“By exercising restraint, the MTSC upheld the rule of law and the separation of powers, core principles of truly limited government.”
The following has been adapted from an excerpt of the Frontier Weekly Newsletter written by Kendall Cotton for the July 16th edition.
The Montana Supreme Court has been rightfully critiqued for improper judicial activism over the years. However, this week I want to highlight the Court’s very recent and consequential decision in Treasure County v. Edlund as an excellent example of the type of judicial restraint that we have been calling for.
In the June 23rd Edlund decision, the MTSC unanimously upheld a district court ruling that a proposed citizen initiative for a countywide wind energy ordinance in Treasure County was invalid. The proposal sought to establish a new permitting and approval system for wind energy projects, establishing regulations like setbacks, noise limits etc. while granting the county commissioners broad discretion to approve or deny permits.
Treasure County challenged it, a district court sided with the County, and the case eventually went to the MTSC
The MTSC ruled unanimously that the initiative could not proceed because it attempted to create a comprehensive land-use regulatory and permitting regime using only the County’s general powers. Montana law specifically governs how counties may regulate land use and zoning (Title 76, Chapter 2). When the Legislature has established a detailed statutory framework for a subject, that framework controls, even for citizen initiatives. The proposal’s key provisions (including who issues permits and what penalties apply) conflicted with those specific statutes.
Here’s a key passage:

Critically, the Court issued a narrow holding: it did not declare that citizen initiatives can never address land use. It held only that this ordinance, as drafted, could not proceed because it failed to rest on valid statutory authority. It also declined to reach constitutional questions once statutory invalidity resolved the case.

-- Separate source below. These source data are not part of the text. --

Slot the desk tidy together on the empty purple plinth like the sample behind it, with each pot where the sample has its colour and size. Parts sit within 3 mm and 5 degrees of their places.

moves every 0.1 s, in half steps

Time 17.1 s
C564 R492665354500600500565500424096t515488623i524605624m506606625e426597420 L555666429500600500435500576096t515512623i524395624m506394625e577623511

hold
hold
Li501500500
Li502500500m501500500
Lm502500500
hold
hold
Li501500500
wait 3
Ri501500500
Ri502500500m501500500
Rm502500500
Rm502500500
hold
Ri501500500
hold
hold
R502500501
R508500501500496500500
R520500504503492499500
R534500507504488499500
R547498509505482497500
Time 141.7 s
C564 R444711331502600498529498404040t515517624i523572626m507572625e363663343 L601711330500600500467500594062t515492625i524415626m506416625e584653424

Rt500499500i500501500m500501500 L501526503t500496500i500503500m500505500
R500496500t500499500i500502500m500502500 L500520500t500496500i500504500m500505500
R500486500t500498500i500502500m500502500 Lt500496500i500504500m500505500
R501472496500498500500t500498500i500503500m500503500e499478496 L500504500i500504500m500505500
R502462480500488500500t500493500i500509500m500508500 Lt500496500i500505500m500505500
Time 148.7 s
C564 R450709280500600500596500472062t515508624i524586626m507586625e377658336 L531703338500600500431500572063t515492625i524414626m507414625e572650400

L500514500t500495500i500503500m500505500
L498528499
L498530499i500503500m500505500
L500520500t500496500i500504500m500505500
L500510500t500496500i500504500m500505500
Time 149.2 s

This decision has numerous markers of proper judicial restraint. The Court:
- Respected the Legislature’s deliberate design for land-use regulation to balance interests.
- Applied existing law instead of expanding its own role or deciding the policy merits of wind energy development.
- Enforced structural limits on government authority (including authority via citizen initiative)
- Resolved the case on narrow, text-based statutory grounds rather than broad constitutional pronouncements.
- Issued a narrow holding that preserves properly structured citizen-initiated land-use measures rather than issuing an advisory or categorical opinion.
By exercising restraint, the MTSC upheld the rule of law and the separation of powers, core principles of truly limited government. They protected our founding principle that the government must act within enumerated limits, including when acting via citizen initiative.
Hopefully, Montana sees more of these types of decisions from the state supreme court in the future.